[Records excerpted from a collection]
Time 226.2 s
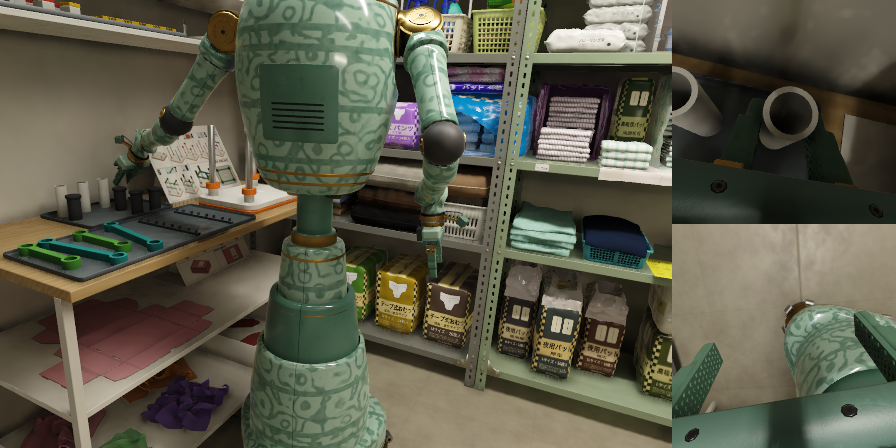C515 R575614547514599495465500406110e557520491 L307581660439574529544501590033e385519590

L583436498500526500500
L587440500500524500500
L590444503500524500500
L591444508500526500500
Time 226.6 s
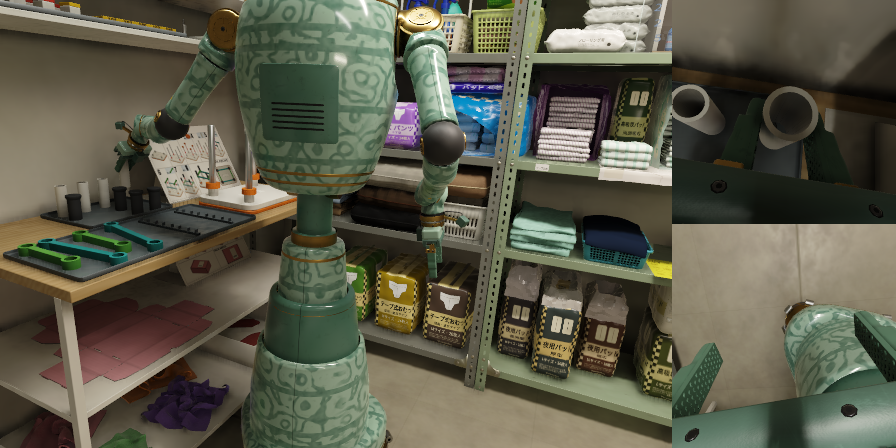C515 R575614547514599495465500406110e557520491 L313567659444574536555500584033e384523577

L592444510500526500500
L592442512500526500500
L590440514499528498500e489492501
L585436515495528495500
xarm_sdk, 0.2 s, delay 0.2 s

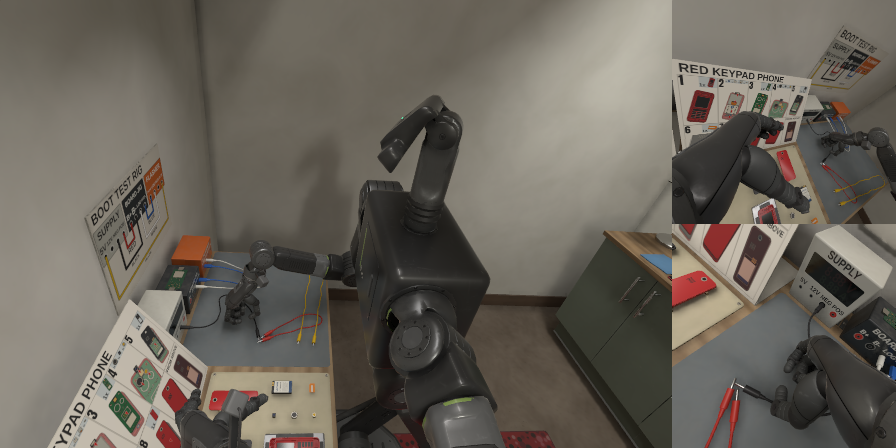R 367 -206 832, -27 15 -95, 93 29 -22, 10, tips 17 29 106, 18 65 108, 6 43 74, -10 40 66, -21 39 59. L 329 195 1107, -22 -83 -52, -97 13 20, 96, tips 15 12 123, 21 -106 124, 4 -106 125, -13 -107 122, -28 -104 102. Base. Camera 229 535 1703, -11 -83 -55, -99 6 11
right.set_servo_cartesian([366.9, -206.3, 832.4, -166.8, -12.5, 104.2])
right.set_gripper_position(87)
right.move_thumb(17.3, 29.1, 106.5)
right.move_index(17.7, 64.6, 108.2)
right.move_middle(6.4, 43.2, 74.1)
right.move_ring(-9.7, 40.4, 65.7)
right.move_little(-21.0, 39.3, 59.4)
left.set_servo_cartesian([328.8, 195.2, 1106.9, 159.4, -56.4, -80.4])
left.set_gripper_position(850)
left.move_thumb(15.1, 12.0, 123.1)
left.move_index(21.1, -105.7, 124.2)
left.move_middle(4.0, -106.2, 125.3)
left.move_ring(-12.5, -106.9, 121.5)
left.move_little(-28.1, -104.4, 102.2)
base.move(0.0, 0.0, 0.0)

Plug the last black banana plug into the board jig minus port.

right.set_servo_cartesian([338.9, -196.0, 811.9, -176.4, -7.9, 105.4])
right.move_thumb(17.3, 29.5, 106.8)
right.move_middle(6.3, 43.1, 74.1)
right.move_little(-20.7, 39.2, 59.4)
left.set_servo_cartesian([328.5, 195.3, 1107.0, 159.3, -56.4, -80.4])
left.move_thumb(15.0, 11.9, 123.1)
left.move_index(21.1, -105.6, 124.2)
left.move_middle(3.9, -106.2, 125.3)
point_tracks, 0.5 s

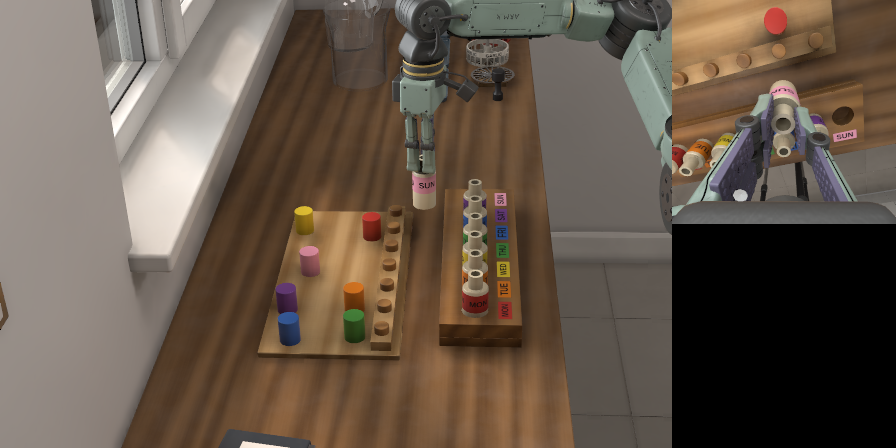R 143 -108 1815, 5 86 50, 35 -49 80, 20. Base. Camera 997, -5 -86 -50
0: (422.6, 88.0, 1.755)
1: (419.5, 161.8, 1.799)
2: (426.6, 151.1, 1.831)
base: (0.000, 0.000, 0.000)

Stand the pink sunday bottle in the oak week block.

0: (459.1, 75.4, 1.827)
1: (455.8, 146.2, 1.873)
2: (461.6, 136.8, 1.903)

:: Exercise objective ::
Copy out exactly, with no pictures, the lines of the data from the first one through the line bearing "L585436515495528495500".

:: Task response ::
Time 226.2 s
C515 R575614547514599495465500406110e557520491 L307581660439574529544501590033e385519590

L583436498500526500500
L587440500500524500500
L590444503500524500500
L591444508500526500500
Time 226.6 s
C515 R575614547514599495465500406110e557520491 L313567659444574536555500584033e384523577

L592444510500526500500
L592442512500526500500
L590440514499528498500e489492501
L585436515495528495500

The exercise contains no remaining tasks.